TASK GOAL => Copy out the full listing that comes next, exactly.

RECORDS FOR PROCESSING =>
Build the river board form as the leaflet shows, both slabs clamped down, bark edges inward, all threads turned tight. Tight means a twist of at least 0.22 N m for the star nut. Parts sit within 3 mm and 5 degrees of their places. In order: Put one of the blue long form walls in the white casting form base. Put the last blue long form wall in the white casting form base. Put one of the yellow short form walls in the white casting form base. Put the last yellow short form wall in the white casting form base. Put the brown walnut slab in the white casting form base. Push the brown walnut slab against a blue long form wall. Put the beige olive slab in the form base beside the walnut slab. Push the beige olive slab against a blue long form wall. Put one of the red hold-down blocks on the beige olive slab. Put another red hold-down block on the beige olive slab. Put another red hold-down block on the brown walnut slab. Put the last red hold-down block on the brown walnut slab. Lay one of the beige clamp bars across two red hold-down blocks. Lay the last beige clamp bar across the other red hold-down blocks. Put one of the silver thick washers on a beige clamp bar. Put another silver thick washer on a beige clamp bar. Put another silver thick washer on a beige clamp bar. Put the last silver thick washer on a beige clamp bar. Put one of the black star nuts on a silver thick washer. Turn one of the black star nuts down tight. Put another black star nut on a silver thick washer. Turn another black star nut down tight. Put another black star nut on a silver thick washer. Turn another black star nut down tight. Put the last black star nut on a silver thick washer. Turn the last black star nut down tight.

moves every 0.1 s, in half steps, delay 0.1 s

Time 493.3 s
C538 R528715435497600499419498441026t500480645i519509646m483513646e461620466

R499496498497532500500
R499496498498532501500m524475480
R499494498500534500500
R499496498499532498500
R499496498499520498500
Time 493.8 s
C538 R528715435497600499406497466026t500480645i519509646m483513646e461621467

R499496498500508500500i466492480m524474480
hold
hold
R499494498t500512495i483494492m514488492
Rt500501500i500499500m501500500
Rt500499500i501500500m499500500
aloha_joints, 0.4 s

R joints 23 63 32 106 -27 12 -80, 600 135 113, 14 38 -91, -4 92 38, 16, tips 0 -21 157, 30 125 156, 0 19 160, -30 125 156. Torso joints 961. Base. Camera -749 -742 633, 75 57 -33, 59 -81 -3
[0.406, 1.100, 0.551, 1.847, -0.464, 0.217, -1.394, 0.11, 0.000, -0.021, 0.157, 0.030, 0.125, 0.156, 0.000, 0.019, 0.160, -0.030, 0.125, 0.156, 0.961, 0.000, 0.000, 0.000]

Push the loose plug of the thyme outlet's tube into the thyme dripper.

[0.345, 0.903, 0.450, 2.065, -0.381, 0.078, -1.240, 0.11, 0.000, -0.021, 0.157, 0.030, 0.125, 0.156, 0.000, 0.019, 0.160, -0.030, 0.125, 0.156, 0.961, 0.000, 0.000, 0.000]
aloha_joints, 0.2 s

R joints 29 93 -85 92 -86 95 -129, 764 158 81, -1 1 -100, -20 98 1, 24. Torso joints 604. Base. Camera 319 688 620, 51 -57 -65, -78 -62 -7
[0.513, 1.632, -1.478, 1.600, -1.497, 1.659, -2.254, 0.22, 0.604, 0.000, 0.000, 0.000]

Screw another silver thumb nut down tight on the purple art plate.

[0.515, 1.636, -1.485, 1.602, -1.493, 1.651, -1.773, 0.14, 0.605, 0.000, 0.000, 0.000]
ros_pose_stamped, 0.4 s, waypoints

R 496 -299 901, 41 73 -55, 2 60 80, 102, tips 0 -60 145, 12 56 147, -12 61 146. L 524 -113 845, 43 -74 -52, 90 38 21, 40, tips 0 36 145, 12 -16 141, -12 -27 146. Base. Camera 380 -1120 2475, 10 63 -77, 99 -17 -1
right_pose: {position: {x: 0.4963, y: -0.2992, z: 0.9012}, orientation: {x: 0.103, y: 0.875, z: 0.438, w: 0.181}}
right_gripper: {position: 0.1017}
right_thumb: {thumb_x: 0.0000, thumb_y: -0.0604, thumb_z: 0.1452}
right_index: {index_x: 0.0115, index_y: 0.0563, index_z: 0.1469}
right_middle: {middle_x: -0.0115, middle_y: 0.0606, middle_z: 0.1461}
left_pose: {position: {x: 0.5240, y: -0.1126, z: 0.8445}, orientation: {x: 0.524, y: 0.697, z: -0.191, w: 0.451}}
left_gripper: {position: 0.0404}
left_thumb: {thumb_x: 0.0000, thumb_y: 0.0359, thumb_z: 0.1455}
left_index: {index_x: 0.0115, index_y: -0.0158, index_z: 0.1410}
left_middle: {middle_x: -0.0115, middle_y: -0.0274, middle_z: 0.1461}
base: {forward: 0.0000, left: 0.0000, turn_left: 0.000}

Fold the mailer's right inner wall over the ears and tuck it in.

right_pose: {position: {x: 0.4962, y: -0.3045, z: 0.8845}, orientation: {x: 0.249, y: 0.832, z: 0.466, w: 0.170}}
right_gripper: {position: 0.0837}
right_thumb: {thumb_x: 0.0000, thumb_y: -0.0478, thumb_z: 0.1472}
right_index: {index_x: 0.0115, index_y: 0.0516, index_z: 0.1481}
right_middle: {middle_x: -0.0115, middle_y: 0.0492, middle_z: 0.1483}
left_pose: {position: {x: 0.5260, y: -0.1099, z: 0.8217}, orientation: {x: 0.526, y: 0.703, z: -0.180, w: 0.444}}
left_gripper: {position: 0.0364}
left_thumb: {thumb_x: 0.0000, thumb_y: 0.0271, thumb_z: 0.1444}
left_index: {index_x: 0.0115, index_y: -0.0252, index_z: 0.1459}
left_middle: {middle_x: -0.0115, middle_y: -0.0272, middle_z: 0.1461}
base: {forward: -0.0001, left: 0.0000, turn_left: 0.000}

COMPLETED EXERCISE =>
Build the river board form as the leaflet shows, both slabs clamped down, bark edges inward, all threads turned tight. Tight means a twist of at least 0.22 N m for the star nut. Parts sit within 3 mm and 5 degrees of their places. In order: Put one of the blue long form walls in the white casting form base. Put the last blue long form wall in the white casting form base. Put one of the yellow short form walls in the white casting form base. Put the last yellow short form wall in the white casting form base. Put the brown walnut slab in the white casting form base. Push the brown walnut slab against a blue long form wall. Put the beige olive slab in the form base beside the walnut slab. Push the beige olive slab against a blue long form wall. Put one of the red hold-down blocks on the beige olive slab. Put another red hold-down block on the beige olive slab. Put another red hold-down block on the brown walnut slab. Put the last red hold-down block on the brown walnut slab. Lay one of the beige clamp bars across two red hold-down blocks. Lay the last beige clamp bar across the other red hold-down blocks. Put one of the silver thick washers on a beige clamp bar. Put another silver thick washer on a beige clamp bar. Put another silver thick washer on a beige clamp bar. Put the last silver thick washer on a beige clamp bar. Put one of the black star nuts on a silver thick washer. Turn one of the black star nuts down tight. Put another black star nut on a silver thick washer. Turn another black star nut down tight. Put another black star nut on a silver thick washer. Turn another black star nut down tight. Put the last black star nut on a silver thick washer. Turn the last black star nut down tight.

moves every 0.1 s, in half steps, delay 0.1 s

Time 493.3 s
C538 R528715435497600499419498441026t500480645i519509646m483513646e461620466

R499496498497532500500
R499496498498532501500m524475480
R499494498500534500500
R499496498499532498500
R499496498499520498500
Time 493.8 s
C538 R528715435497600499406497466026t500480645i519509646m483513646e461621467

R499496498500508500500i466492480m524474480
hold
hold
R499494498t500512495i483494492m514488492
Rt500501500i500499500m501500500
Rt500499500i501500500m499500500
aloha_joints, 0.4 s

R joints 23 63 32 106 -27 12 -80, 600 135 113, 14 38 -91, -4 92 38, 16, tips 0 -21 157, 30 125 156, 0 19 160, -30 125 156. Torso joints 961. Base. Camera -749 -742 633, 75 57 -33, 59 -81 -3
[0.406, 1.100, 0.551, 1.847, -0.464, 0.217, -1.394, 0.11, 0.000, -0.021, 0.157, 0.030, 0.125, 0.156, 0.000, 0.019, 0.160, -0.030, 0.125, 0.156, 0.961, 0.000, 0.000, 0.000]

Push the loose plug of the thyme outlet's tube into the thyme dripper.

[0.345, 0.903, 0.450, 2.065, -0.381, 0.078, -1.240, 0.11, 0.000, -0.021, 0.157, 0.030, 0.125, 0.156, 0.000, 0.019, 0.160, -0.030, 0.125, 0.156, 0.961, 0.000, 0.000, 0.000]
aloha_joints, 0.2 s

R joints 29 93 -85 92 -86 95 -129, 764 158 81, -1 1 -100, -20 98 1, 24. Torso joints 604. Base. Camera 319 688 620, 51 -57 -65, -78 -62 -7
[0.513, 1.632, -1.478, 1.600, -1.497, 1.659, -2.254, 0.22, 0.604, 0.000, 0.000, 0.000]

Screw another silver thumb nut down tight on the purple art plate.

[0.515, 1.636, -1.485, 1.602, -1.493, 1.651, -1.773, 0.14, 0.605, 0.000, 0.000, 0.000]
ros_pose_stamped, 0.4 s, waypoints

R 496 -299 901, 41 73 -55, 2 60 80, 102, tips 0 -60 145, 12 56 147, -12 61 146. L 524 -113 845, 43 -74 -52, 90 38 21, 40, tips 0 36 145, 12 -16 141, -12 -27 146. Base. Camera 380 -1120 2475, 10 63 -77, 99 -17 -1
right_pose: {position: {x: 0.4963, y: -0.2992, z: 0.9012}, orientation: {x: 0.103, y: 0.875, z: 0.438, w: 0.181}}
right_gripper: {position: 0.1017}
right_thumb: {thumb_x: 0.0000, thumb_y: -0.0604, thumb_z: 0.1452}
right_index: {index_x: 0.0115, index_y: 0.0563, index_z: 0.1469}
right_middle: {middle_x: -0.0115, middle_y: 0.0606, middle_z: 0.1461}
left_pose: {position: {x: 0.5240, y: -0.1126, z: 0.8445}, orientation: {x: 0.524, y: 0.697, z: -0.191, w: 0.451}}
left_gripper: {position: 0.0404}
left_thumb: {thumb_x: 0.0000, thumb_y: 0.0359, thumb_z: 0.1455}
left_index: {index_x: 0.0115, index_y: -0.0158, index_z: 0.1410}
left_middle: {middle_x: -0.0115, middle_y: -0.0274, middle_z: 0.1461}
base: {forward: 0.0000, left: 0.0000, turn_left: 0.000}

Fold the mailer's right inner wall over the ears and tuck it in.

right_pose: {position: {x: 0.4962, y: -0.3045, z: 0.8845}, orientation: {x: 0.249, y: 0.832, z: 0.466, w: 0.170}}
right_gripper: {position: 0.0837}
right_thumb: {thumb_x: 0.0000, thumb_y: -0.0478, thumb_z: 0.1472}
right_index: {index_x: 0.0115, index_y: 0.0516, index_z: 0.1481}
right_middle: {middle_x: -0.0115, middle_y: 0.0492, middle_z: 0.1483}
left_pose: {position: {x: 0.5260, y: -0.1099, z: 0.8217}, orientation: {x: 0.526, y: 0.703, z: -0.180, w: 0.444}}
left_gripper: {position: 0.0364}
left_thumb: {thumb_x: 0.0000, thumb_y: 0.0271, thumb_z: 0.1444}
left_index: {index_x: 0.0115, index_y: -0.0252, index_z: 0.1459}
left_middle: {middle_x: -0.0115, middle_y: -0.0272, middle_z: 0.1461}
base: {forward: -0.0001, left: 0.0000, turn_left: 0.000}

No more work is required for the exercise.